Building a DGA Classifier: Part 3, Model Selection

October 6, 2014
By

(This article was first published on Data Driven Security, and kindly contributed to R-bloggers)

This is part two of a three-part blog series on building a DGA
classifier and it is split into the three phases of building a
classifier: 1) Data
preparation

2) Feature
engineering

and 3) Model selection (this post)

Back in part
1
, we
prepared the data and we are starting with a nice clean list of domains
labeled as either legitimate (“legit”) or generated by an algorithm
(“dga”). Then in part 2, we calculated various features which
included length, entropy, several combinations of n-grams and finally a
dictionary matching feature that calculated the percentage of characters
that can be explained by dictionary words. Now we want to select a model
and generate an algorithm to classify new domains. While we are doing
that we will also double check how well each of the features we
generated in part 2 perform. You should fully expect to remove several
of our features during this step. If you’d like to follow along, you can
grab the sampledga CSV
directly
or from R run the following code.

# this code will load up the compressed CSV from the dds website:
dataurl <- "http://datadrivensecurity.info/blog/data/2014/10/sampledga.csv.gz"
# create a gzip connection
con <- gzcon(url(dataurl))
# read in the (uncompressed) data
txt <- readLines(con)
# read in the text as a CSV 
sampledga <- read.csv(textConnection(txt))

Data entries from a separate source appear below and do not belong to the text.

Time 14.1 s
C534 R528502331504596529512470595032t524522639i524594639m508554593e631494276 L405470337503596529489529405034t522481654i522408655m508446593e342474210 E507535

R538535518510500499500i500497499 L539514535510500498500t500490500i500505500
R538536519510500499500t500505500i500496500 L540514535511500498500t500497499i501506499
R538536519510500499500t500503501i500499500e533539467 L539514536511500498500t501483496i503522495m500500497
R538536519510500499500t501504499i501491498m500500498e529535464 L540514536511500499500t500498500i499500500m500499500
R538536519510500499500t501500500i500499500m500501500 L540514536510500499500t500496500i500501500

As we create an algorithm to classify, we have to answer a very, very
important question… “How do we know this algorithm will perform well
with data we haven’t seen yet?”
All we have to work with is the data we
have, so how can we get feedback about the data we haven’t seen? It
would be a whole lot of work to go out and get a second labeled data set
to test this against. The solution is a whole lot simpler: rather than
use all of the data to generate the algorithm, you can set aside some
samples to test how well the algorithm performs on data it hasn’t seen.
These “test” samples will not be used to generate or “train” the
algorithm so they will give you a fairly good sense of how well you are doing.

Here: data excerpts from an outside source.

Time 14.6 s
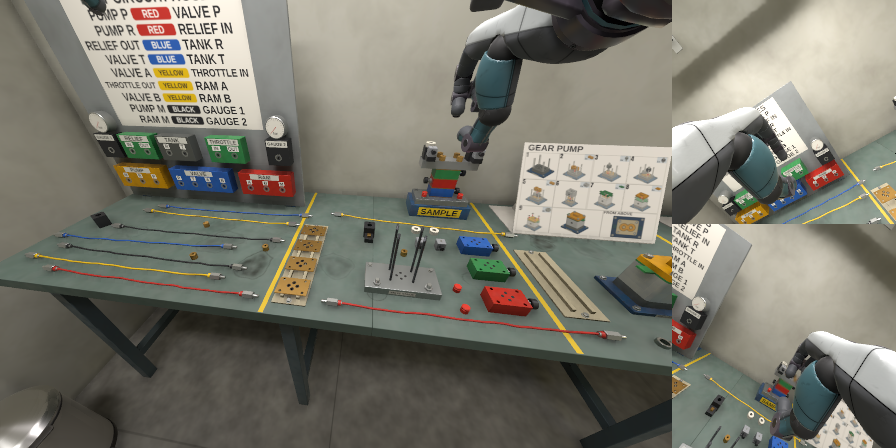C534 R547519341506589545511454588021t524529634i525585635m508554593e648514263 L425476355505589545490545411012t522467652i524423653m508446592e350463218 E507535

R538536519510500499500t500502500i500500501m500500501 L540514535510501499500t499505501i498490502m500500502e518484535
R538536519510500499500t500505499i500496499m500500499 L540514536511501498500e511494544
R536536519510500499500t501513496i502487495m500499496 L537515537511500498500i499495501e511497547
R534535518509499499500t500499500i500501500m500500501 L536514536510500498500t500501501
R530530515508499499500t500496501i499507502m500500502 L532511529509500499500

How we generate the “test” data and the “training” data can get a little
tricky on real data. The sample data in this example is fairly well
balanced with half being “legit” and the other half is “dga”. But if you
separate on the subclass you can see 4,948 samples are from alexa and
only 52 are from the opendns list of domains. If you were to randomly
separate the training from test data, you may get all the opendns
samples in one set and none in the other. To make sure we good
representation from each subclass we will do stratified random sampling,
meaning we will randomly assign each subclass to either the training or
test data to ensure even distribution. In order to do that quickly (and
most everything else in this step), we will leverage the caret
package.

An Brief Introduction to Caret

Directly from the package website,
“The caret package (short for Classification And REgression Training) is
a set of functions that attempt to streamline the process for creating
predictive models.” It not only has an overwhelming list of models
supported
(over 150), it
also has several supporting functions that will make this part of the
process a whole lot easier. But it’s not enough to just install the
caret package because it’s mostly just a wrapper. You’ll also have to
install the package to support the model you are using. The huge benefit
is that the way we will call different model is standardized and the
results will be directly comparable. This is a huge advantage when
selecting models.

Okay, let’s do a stratified sample based on the subclass using the caret
package. I am going to split based on the subclass to ensure each source
is represented evenly and I’m going to use 75% of the data to train the
algorithm and hold out 25% of the data for testing later. As I create
the training data, I will also remove fields we don’t need, for example
the full hostname, domain and tld fields will not be used directly in
the classification.

suppressPackageStartupMessages(library(caret))
# make this repeatable
set.seed(1492)
# if we pass in a factor, it will do the stratified sampling on it.
# this will return the row numbers to include in the training data
trainindex <- createDataPartition(sampledga$subclass, p=0.75, list=F)
# only train with these fields:
fields <- c("class", "length", "entropy", "dict", "gram345", "onegram",
            "twogram", "threegram", "fourgram", "fivegram")
# Now you can create a training and test data set 
traindga <- sampledga[trainindex, fields]
# going to leave all the fields in the test data
testdga <- sampledga[-trainindex, ]

Just to verify, we can look the before and after samples of the
subclass. You should expect 75% of each subclass to be in the training data.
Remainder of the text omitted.